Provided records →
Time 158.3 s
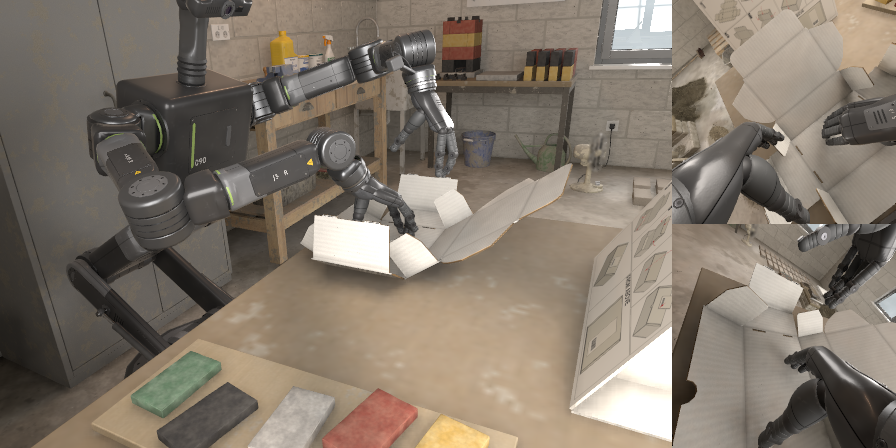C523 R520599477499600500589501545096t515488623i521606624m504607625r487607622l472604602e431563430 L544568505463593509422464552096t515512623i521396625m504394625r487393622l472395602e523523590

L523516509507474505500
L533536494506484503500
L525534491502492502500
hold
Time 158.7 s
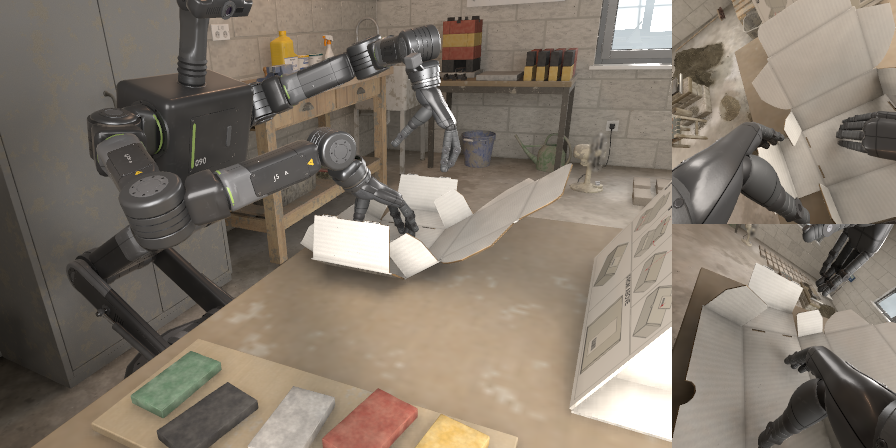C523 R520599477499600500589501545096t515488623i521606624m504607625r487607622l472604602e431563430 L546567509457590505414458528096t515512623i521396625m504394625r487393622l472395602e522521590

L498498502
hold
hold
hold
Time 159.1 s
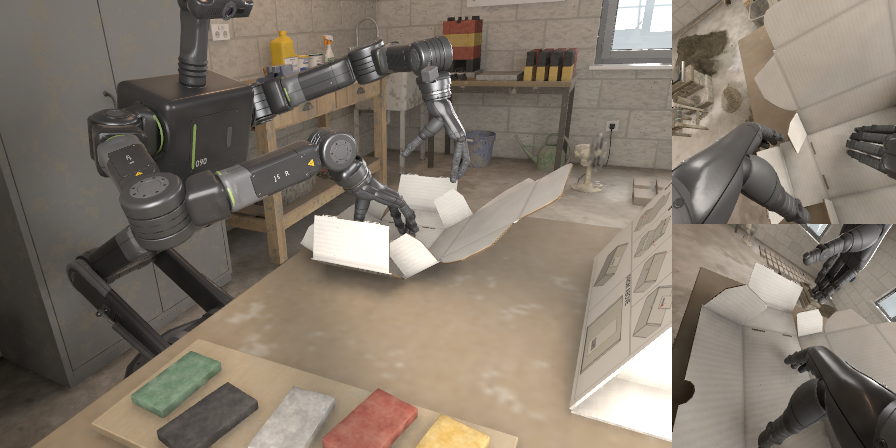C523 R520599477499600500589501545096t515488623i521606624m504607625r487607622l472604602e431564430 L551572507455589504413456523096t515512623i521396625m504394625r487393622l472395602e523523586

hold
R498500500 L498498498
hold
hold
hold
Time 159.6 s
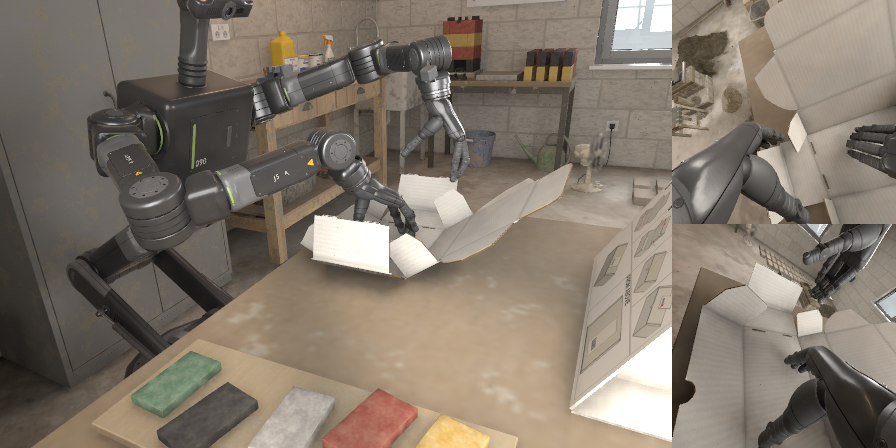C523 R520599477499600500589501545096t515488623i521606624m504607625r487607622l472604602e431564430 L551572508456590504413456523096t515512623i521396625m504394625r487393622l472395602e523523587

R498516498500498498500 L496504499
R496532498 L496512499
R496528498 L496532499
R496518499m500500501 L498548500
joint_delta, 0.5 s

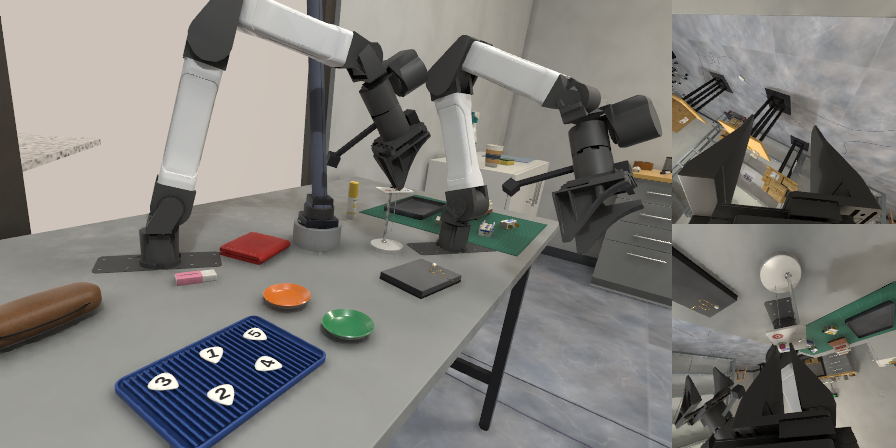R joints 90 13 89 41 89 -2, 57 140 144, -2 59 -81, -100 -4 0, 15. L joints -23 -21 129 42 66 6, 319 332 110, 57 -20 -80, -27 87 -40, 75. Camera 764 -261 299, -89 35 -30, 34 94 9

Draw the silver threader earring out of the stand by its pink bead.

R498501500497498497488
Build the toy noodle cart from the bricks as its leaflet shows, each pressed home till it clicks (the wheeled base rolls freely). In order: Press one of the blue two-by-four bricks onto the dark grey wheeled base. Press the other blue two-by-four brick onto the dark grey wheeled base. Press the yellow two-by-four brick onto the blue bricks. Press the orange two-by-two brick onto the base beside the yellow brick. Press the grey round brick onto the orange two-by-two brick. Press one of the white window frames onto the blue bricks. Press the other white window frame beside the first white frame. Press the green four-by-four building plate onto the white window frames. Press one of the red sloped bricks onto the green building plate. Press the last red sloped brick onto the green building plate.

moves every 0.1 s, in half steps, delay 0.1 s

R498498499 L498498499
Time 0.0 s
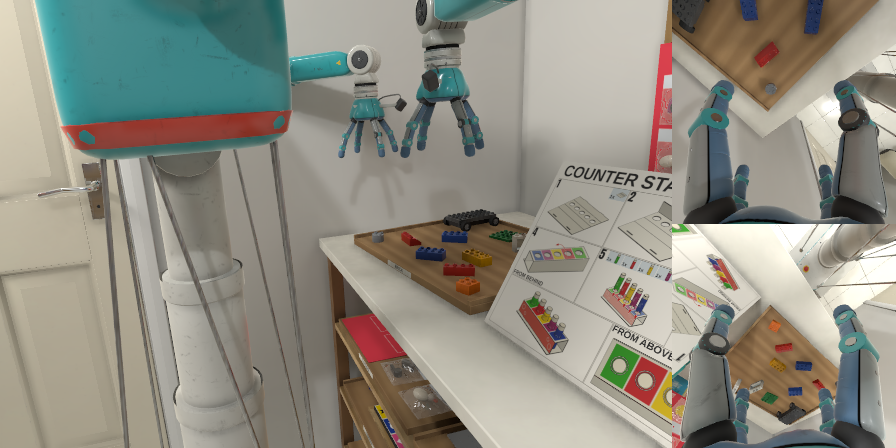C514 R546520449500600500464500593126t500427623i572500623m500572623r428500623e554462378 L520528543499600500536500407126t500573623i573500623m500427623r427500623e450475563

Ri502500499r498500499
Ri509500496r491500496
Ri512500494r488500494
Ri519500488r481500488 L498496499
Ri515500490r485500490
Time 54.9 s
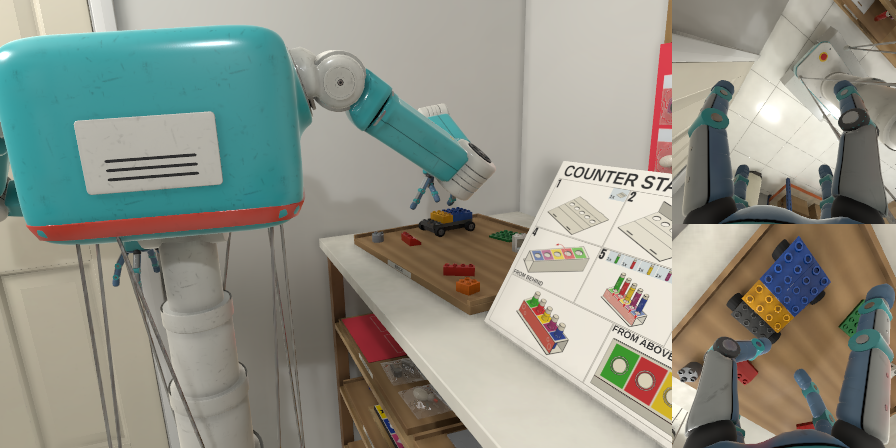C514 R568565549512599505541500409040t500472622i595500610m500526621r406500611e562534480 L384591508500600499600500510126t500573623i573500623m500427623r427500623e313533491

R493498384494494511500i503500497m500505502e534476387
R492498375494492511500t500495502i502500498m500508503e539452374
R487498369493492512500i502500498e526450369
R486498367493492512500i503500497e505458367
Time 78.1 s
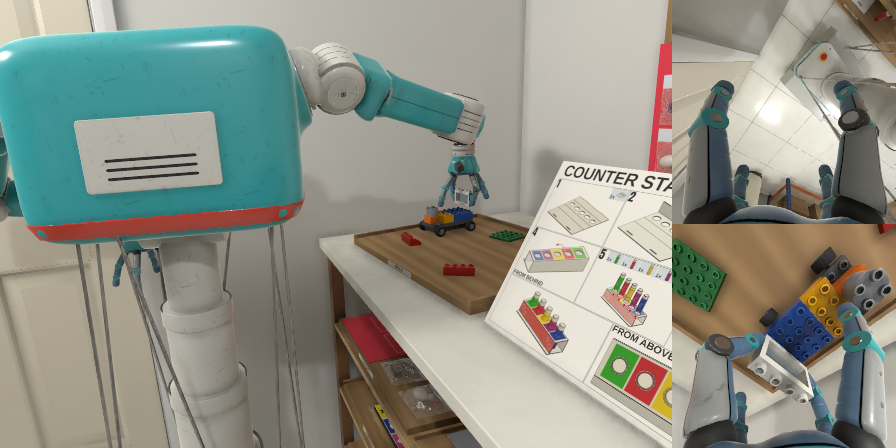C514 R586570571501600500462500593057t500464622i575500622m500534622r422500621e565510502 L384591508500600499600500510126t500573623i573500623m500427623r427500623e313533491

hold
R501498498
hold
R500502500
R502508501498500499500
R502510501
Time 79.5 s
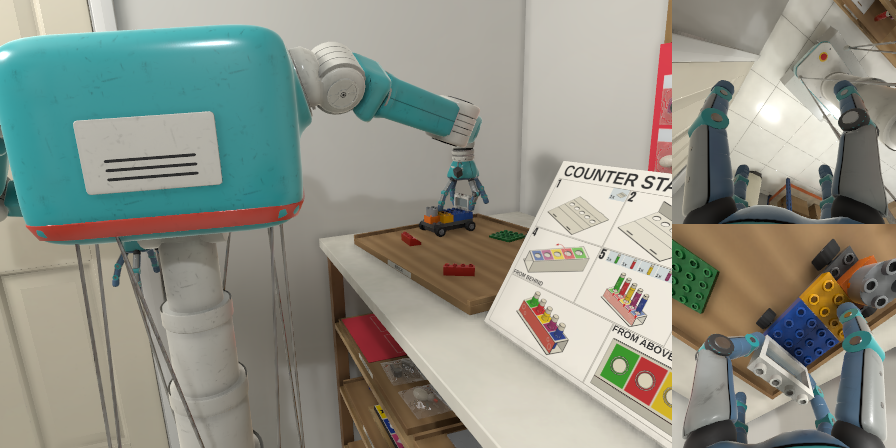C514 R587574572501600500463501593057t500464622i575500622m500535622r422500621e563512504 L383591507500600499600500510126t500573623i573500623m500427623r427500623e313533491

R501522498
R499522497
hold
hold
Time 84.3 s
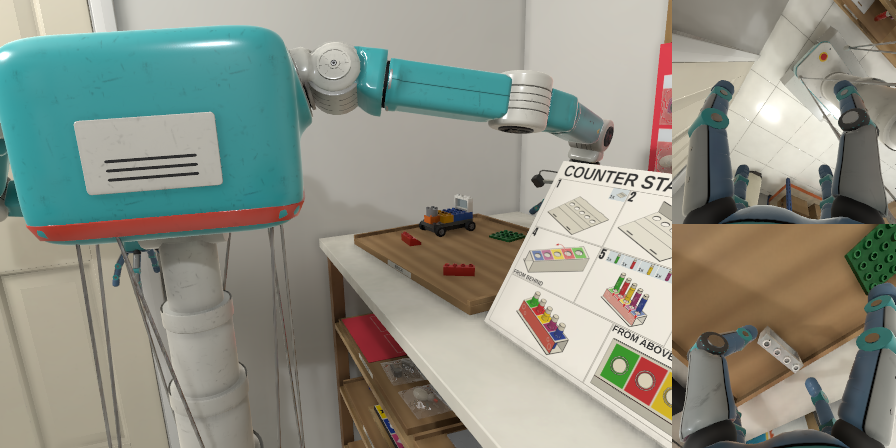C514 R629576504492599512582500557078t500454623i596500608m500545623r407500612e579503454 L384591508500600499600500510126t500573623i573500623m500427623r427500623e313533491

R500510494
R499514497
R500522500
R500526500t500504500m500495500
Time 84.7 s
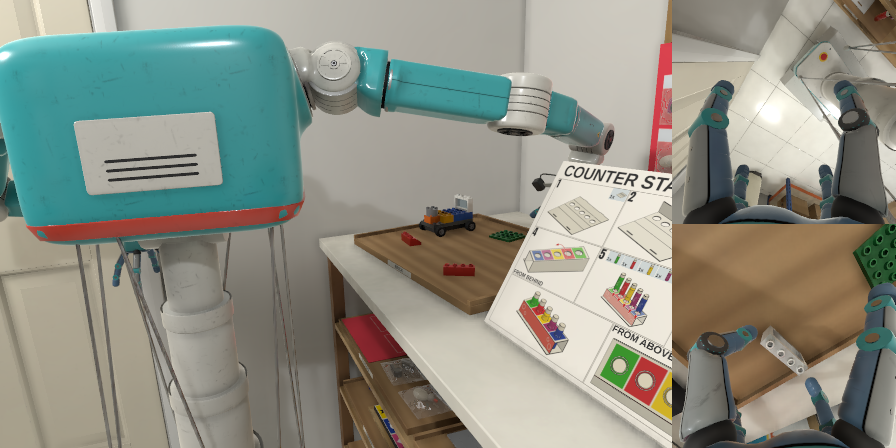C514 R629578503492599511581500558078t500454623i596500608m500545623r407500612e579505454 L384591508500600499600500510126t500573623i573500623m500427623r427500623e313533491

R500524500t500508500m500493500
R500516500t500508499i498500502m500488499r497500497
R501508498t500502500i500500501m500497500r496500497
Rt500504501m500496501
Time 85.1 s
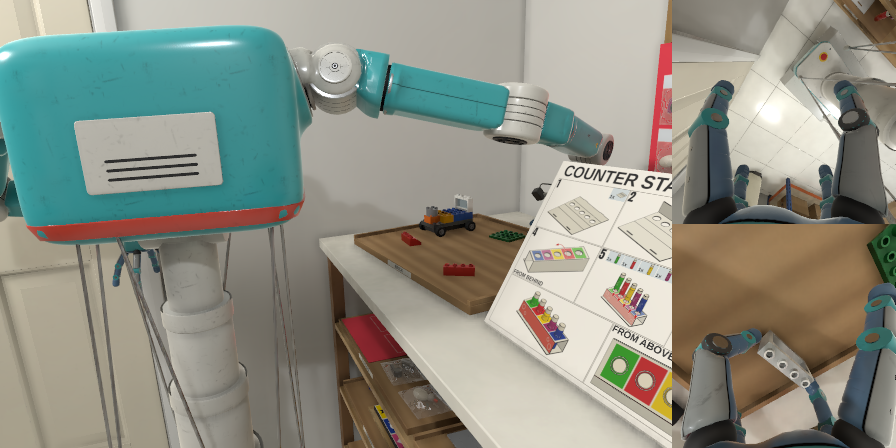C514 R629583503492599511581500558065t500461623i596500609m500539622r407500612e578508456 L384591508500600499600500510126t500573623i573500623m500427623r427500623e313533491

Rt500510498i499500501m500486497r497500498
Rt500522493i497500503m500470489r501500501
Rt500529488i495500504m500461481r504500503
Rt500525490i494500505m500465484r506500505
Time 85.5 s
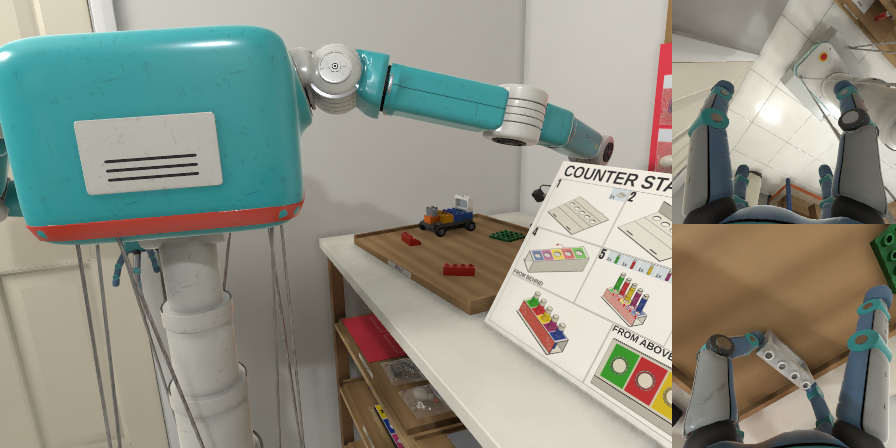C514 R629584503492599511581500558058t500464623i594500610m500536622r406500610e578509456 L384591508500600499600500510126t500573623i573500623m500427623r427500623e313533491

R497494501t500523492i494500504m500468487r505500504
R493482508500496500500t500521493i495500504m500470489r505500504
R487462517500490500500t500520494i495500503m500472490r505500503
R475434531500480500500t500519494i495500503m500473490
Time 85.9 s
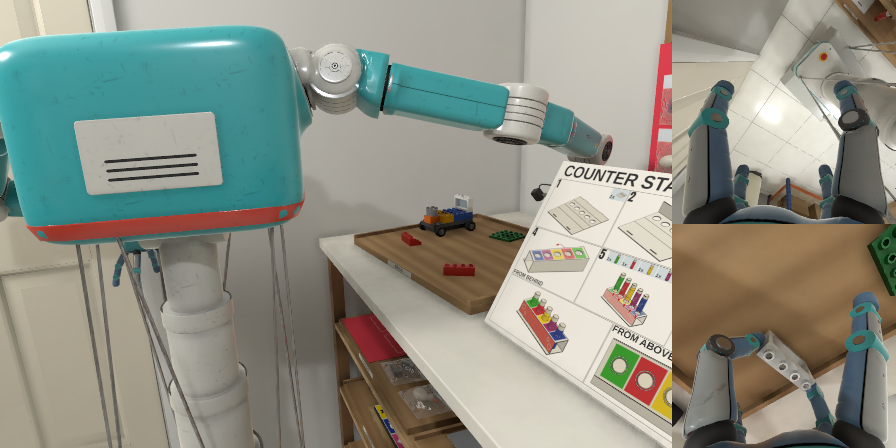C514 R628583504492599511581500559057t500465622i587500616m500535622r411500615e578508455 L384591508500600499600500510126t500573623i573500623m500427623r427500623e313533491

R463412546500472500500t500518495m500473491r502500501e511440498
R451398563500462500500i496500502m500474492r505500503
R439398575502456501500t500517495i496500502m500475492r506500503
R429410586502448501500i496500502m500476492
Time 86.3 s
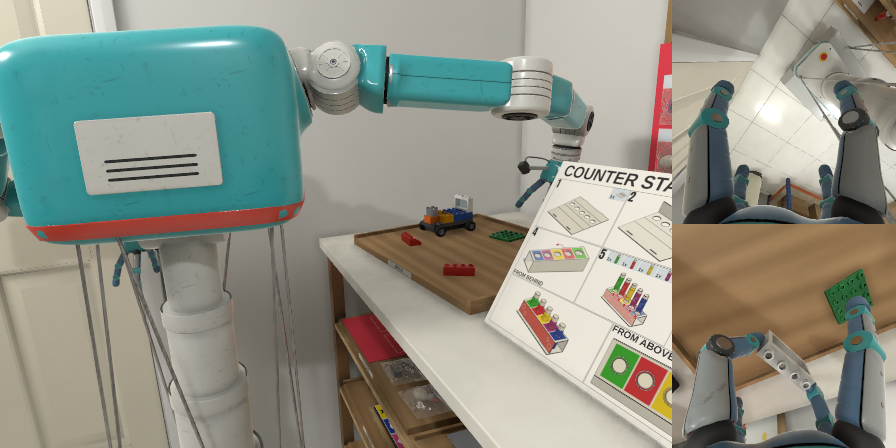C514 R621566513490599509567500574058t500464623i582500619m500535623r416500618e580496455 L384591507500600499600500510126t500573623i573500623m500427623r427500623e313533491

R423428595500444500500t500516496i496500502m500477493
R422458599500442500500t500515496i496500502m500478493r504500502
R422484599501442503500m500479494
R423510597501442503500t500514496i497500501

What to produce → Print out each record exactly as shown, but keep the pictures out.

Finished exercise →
Time 158.3 s
C523 R520599477499600500589501545096t515488623i521606624m504607625r487607622l472604602e431563430 L544568505463593509422464552096t515512623i521396625m504394625r487393622l472395602e523523590

L523516509507474505500
L533536494506484503500
L525534491502492502500
hold
Time 158.7 s
C523 R520599477499600500589501545096t515488623i521606624m504607625r487607622l472604602e431563430 L546567509457590505414458528096t515512623i521396625m504394625r487393622l472395602e522521590

L498498502
hold
hold
hold
Time 159.1 s
C523 R520599477499600500589501545096t515488623i521606624m504607625r487607622l472604602e431564430 L551572507455589504413456523096t515512623i521396625m504394625r487393622l472395602e523523586

hold
R498500500 L498498498
hold
hold
hold
Time 159.6 s
C523 R520599477499600500589501545096t515488623i521606624m504607625r487607622l472604602e431564430 L551572508456590504413456523096t515512623i521396625m504394625r487393622l472395602e523523587

R498516498500498498500 L496504499
R496532498 L496512499
R496528498 L496532499
R496518499m500500501 L498548500
joint_delta, 0.5 s

R joints 90 13 89 41 89 -2, 57 140 144, -2 59 -81, -100 -4 0, 15. L joints -23 -21 129 42 66 6, 319 332 110, 57 -20 -80, -27 87 -40, 75. Camera 764 -261 299, -89 35 -30, 34 94 9

Draw the silver threader earring out of the stand by its pink bead.

R498501500497498497488
Build the toy noodle cart from the bricks as its leaflet shows, each pressed home till it clicks (the wheeled base rolls freely). In order: Press one of the blue two-by-four bricks onto the dark grey wheeled base. Press the other blue two-by-four brick onto the dark grey wheeled base. Press the yellow two-by-four brick onto the blue bricks. Press the orange two-by-two brick onto the base beside the yellow brick. Press the grey round brick onto the orange two-by-two brick. Press one of the white window frames onto the blue bricks. Press the other white window frame beside the first white frame. Press the green four-by-four building plate onto the white window frames. Press one of the red sloped bricks onto the green building plate. Press the last red sloped brick onto the green building plate.

moves every 0.1 s, in half steps, delay 0.1 s

R498498499 L498498499
Time 0.0 s
C514 R546520449500600500464500593126t500427623i572500623m500572623r428500623e554462378 L520528543499600500536500407126t500573623i573500623m500427623r427500623e450475563

Ri502500499r498500499
Ri509500496r491500496
Ri512500494r488500494
Ri519500488r481500488 L498496499
Ri515500490r485500490
Time 54.9 s
C514 R568565549512599505541500409040t500472622i595500610m500526621r406500611e562534480 L384591508500600499600500510126t500573623i573500623m500427623r427500623e313533491

R493498384494494511500i503500497m500505502e534476387
R492498375494492511500t500495502i502500498m500508503e539452374
R487498369493492512500i502500498e526450369
R486498367493492512500i503500497e505458367
Time 78.1 s
C514 R586570571501600500462500593057t500464622i575500622m500534622r422500621e565510502 L384591508500600499600500510126t500573623i573500623m500427623r427500623e313533491

hold
R501498498
hold
R500502500
R502508501498500499500
R502510501
Time 79.5 s
C514 R587574572501600500463501593057t500464622i575500622m500535622r422500621e563512504 L383591507500600499600500510126t500573623i573500623m500427623r427500623e313533491

R501522498
R499522497
hold
hold
Time 84.3 s
C514 R629576504492599512582500557078t500454623i596500608m500545623r407500612e579503454 L384591508500600499600500510126t500573623i573500623m500427623r427500623e313533491

R500510494
R499514497
R500522500
R500526500t500504500m500495500
Time 84.7 s
C514 R629578503492599511581500558078t500454623i596500608m500545623r407500612e579505454 L384591508500600499600500510126t500573623i573500623m500427623r427500623e313533491

R500524500t500508500m500493500
R500516500t500508499i498500502m500488499r497500497
R501508498t500502500i500500501m500497500r496500497
Rt500504501m500496501
Time 85.1 s
C514 R629583503492599511581500558065t500461623i596500609m500539622r407500612e578508456 L384591508500600499600500510126t500573623i573500623m500427623r427500623e313533491

Rt500510498i499500501m500486497r497500498
Rt500522493i497500503m500470489r501500501
Rt500529488i495500504m500461481r504500503
Rt500525490i494500505m500465484r506500505
Time 85.5 s
C514 R629584503492599511581500558058t500464623i594500610m500536622r406500610e578509456 L384591508500600499600500510126t500573623i573500623m500427623r427500623e313533491

R497494501t500523492i494500504m500468487r505500504
R493482508500496500500t500521493i495500504m500470489r505500504
R487462517500490500500t500520494i495500503m500472490r505500503
R475434531500480500500t500519494i495500503m500473490
Time 85.9 s
C514 R628583504492599511581500559057t500465622i587500616m500535622r411500615e578508455 L384591508500600499600500510126t500573623i573500623m500427623r427500623e313533491

R463412546500472500500t500518495m500473491r502500501e511440498
R451398563500462500500i496500502m500474492r505500503
R439398575502456501500t500517495i496500502m500475492r506500503
R429410586502448501500i496500502m500476492
Time 86.3 s
C514 R621566513490599509567500574058t500464623i582500619m500535623r416500618e580496455 L384591507500600499600500510126t500573623i573500623m500427623r427500623e313533491

R423428595500444500500t500516496i496500502m500477493
R422458599500442500500t500515496i496500502m500478493r504500502
R422484599501442503500m500479494
R423510597501442503500t500514496i497500501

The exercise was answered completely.